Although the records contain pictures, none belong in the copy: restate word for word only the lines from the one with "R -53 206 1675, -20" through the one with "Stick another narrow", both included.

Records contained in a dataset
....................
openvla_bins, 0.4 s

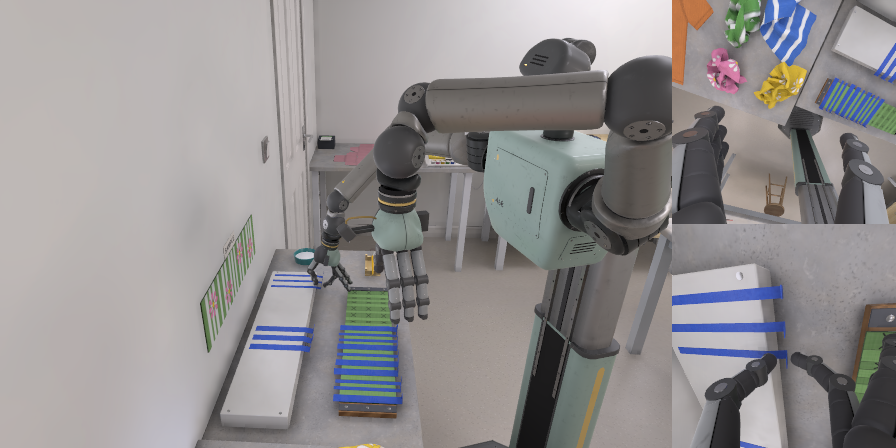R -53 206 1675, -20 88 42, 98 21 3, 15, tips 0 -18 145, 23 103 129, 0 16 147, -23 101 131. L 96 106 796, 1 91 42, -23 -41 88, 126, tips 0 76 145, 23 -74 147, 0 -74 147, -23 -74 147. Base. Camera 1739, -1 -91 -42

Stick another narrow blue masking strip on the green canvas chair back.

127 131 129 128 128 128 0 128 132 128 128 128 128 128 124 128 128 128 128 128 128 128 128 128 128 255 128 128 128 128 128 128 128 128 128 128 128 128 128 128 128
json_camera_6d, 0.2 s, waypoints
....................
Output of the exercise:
R -53 206 1675, -20 88 42, 98 21 3, 15, tips 0 -18 145, 23 103 129, 0 16 147, -23 101 131. L 96 106 796, 1 91 42, -23 -41 88, 126, tips 0 76 145, 23 -74 147, 0 -74 147, -23 -74 147. Base. Camera 1739, -1 -91 -42

Stick another narrow blue masking strip on the green canvas chair back.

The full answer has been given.